How do you solve Number of Students Doing Homework at a Given Time on LeetCode?

Number of Students Doing Homework at a Given Time (LeetCode #1450) can be solved using Brute Force or Optimal Solution. The optimal approach is Optimal Solution with O(n) time complexity and O(1) space complexity. Key insight: Understanding intervals is crucial; queryTime must be checked against both start and end times.

What is the brute force solution for Number of Students Doing Homework at a Given Time?

The brute force approach for Number of Students Doing Homework at a Given Time is Brute Force, with O(n) time complexity and O(1) space complexity.
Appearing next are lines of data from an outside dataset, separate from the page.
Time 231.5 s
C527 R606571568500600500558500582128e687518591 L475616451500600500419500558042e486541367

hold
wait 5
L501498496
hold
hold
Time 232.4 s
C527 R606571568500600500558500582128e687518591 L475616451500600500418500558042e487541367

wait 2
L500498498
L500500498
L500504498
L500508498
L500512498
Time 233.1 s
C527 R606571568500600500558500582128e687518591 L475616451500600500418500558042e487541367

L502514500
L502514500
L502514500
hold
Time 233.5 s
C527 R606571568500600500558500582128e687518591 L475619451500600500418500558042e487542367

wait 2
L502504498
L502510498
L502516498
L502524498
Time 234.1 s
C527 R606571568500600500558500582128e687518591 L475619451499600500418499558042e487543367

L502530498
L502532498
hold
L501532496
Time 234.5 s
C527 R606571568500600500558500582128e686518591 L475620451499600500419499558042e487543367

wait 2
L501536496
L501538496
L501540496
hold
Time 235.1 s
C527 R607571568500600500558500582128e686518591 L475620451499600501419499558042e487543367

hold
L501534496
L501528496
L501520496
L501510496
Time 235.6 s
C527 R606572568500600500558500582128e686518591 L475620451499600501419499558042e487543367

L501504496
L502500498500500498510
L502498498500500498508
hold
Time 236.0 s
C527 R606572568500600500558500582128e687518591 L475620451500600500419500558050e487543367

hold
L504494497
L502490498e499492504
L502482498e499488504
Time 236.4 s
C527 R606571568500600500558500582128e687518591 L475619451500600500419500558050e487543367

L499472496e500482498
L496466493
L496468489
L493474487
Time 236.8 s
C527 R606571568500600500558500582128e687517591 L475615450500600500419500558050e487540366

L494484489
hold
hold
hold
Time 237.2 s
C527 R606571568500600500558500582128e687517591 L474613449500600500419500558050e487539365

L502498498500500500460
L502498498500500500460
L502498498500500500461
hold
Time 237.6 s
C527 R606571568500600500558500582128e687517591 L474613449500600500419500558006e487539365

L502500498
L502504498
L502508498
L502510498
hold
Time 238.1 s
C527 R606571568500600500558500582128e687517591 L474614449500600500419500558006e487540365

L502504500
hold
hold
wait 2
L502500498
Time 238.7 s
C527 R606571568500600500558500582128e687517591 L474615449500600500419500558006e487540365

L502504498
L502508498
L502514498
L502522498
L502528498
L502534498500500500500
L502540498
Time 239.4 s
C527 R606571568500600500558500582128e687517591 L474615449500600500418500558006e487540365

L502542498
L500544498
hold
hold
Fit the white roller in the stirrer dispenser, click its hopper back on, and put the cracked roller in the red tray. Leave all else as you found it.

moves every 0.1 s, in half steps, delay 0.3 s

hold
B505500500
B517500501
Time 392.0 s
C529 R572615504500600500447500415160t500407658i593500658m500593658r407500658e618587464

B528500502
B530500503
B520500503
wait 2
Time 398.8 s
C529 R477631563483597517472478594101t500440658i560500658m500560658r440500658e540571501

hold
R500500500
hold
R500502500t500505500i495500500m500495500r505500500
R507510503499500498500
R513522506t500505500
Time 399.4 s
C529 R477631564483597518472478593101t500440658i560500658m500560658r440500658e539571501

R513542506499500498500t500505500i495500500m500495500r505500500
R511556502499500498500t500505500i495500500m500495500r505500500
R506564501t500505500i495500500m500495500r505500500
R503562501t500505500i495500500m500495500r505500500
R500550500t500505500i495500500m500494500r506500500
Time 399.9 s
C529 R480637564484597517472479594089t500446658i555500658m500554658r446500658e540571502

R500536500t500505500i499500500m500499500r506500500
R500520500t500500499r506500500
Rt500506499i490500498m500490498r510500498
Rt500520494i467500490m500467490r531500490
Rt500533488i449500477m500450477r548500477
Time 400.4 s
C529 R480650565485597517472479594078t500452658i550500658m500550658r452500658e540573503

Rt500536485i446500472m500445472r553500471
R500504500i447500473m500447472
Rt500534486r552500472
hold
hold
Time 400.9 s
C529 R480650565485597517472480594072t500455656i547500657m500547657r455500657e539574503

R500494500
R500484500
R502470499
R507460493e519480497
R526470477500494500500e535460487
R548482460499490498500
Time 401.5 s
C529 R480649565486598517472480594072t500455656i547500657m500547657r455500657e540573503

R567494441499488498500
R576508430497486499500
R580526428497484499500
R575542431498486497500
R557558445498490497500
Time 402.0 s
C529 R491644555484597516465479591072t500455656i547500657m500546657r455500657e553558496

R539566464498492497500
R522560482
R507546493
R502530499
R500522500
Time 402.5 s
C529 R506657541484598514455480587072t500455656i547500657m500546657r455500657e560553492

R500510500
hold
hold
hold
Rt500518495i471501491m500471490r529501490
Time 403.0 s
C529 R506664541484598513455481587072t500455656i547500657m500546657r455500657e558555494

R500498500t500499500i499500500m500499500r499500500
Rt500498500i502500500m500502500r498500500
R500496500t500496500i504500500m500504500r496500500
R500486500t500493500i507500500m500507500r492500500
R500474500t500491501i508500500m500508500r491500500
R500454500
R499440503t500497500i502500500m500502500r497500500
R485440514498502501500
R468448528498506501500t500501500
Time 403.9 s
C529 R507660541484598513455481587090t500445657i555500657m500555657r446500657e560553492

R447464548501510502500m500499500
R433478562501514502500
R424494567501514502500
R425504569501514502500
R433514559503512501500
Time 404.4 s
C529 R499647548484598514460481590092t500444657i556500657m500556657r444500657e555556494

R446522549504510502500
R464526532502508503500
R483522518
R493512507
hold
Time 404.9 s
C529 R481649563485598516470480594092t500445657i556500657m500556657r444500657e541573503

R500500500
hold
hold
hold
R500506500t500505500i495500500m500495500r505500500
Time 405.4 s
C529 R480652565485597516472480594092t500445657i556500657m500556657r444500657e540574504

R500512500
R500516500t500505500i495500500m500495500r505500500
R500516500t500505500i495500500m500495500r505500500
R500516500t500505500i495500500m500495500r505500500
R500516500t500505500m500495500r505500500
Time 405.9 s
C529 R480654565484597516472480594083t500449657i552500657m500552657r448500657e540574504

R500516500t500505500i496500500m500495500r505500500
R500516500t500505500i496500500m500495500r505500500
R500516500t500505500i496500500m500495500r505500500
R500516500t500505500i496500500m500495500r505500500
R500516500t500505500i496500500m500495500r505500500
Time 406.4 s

We can simply check each student's start and end time to see if the queryTime falls within that range. This is straightforward but inefficient for larger inputs. The optimal Optimal Solution approach improves this to O(n).

What algorithm or data structure is used to solve Number of Students Doing Homework at a Given Time?

Number of Students Doing Homework at a Given Time uses the following concepts: Array. The recommended patterns to study are: Array, Interval Checking.

What are the interview tips for Number of Students Doing Homework at a Given Time?

Always clarify the problem and constraints before jumping into coding. Think about edge cases and test your solution against them. Explain your thought process while coding; it shows your understanding and helps interviewers follow your logic.

What are common mistakes when solving Number of Students Doing Homework at a Given Time?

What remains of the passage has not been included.